Все это происходило подсознательно, я была уверена, что добросовестно выполняю свое обещание, пишу правду – и радовалась, что добывать ее не так уж сложно, было бы желание.

В этом бодряческом настроении я и пришла в 70-м году на областное радио. Возможности радиожурналистики, которые я усмотрела в звуке, будоражили фантазию; не перекрестившись, я вторглась в эфир, не имея малейшего представления о его тайнах. Только клиническая самоуверенность могла позволить мне вылезти с циклом "Музыкальный репортаж" в то таинственное пространство, где каждый звук, каждое слово, образ разрастаются до невероятного обобщения.
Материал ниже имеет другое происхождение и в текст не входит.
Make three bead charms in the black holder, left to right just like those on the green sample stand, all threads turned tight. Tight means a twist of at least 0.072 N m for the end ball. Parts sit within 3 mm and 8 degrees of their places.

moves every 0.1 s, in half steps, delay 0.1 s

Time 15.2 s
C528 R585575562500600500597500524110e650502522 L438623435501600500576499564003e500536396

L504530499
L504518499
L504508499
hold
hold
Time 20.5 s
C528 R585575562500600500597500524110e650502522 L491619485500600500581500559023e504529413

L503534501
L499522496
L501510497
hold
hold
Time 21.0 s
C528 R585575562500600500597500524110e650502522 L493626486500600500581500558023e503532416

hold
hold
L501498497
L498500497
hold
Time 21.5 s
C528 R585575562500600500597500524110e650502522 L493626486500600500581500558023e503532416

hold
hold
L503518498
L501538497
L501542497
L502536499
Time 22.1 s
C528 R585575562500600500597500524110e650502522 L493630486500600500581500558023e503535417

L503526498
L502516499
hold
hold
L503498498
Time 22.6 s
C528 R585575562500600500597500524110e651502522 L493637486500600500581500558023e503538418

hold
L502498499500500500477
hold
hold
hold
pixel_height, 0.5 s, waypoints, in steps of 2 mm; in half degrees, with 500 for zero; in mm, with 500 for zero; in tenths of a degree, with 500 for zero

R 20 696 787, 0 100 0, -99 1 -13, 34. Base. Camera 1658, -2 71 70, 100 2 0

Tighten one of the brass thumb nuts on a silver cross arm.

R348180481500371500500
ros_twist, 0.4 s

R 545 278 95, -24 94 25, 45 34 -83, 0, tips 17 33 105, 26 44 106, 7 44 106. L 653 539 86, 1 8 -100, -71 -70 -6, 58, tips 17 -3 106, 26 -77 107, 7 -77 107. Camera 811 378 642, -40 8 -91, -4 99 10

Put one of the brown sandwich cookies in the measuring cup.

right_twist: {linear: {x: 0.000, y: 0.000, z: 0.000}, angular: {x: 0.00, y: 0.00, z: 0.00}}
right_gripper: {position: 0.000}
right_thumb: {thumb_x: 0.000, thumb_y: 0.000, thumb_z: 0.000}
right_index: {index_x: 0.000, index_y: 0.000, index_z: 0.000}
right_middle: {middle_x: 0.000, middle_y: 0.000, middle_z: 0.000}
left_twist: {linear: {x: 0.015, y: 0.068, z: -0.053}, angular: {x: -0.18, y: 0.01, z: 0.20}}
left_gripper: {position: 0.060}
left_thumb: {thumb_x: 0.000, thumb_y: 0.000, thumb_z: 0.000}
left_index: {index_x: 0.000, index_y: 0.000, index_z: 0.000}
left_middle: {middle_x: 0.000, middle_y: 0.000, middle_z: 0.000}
 Я являлась на завод с магнитофоном и, перекрывая железный скрежет станков, весело заглядывая в усталые лица рабочих, бодро педалировала: "А какая песня у вас любимая?" Особо не задумываясь, они называли то, что было на слуху, что сеялось в эфире, прорастало в памяти короткими, не глубинными ростками, а потом без боли отмирало. На студии передача монтировалась, собиралась на рулон и в положенный час врывалась в чужие дома. На летучках меня хвалили, говорили о новаторстве, вывешивали на "красную доску". Однако эти "успехи", слава Богу, не вскружили мою голову, во всяком случае, не настолько, чтобы совсем оглохнуть и ослепнуть. Помогла и технология.

Технология производства радиопередачи такова, что заставляет журналиста снова и снова вслушиваться в материал, возвращаться в изначальную ситуацию. Приступая к расшифровке магнитофонных записей, охолонувшая от внешней стороны жизни, от зримой ее новизны, я оставалась наедине с голосом и благодаря ему получала возможность взглянуть на себя и на человека, которого записала, со стороны. Прислушиваясь к этой второй жизни звука (первая, повторюсь, при самой записи рассредоточивалась разными внешними обстоятельствами), я сделала для себя потрясающее открытие: голос, интонация, вздох, молчание (его в эфире тоже слышно!), смех могут сказать куда больше слов, самых точных и выразительных: могут выдать такую глубину чувств, которую не сумела заметить при записи; и наоборот, могут заставить усомниться в точности личного впечатления.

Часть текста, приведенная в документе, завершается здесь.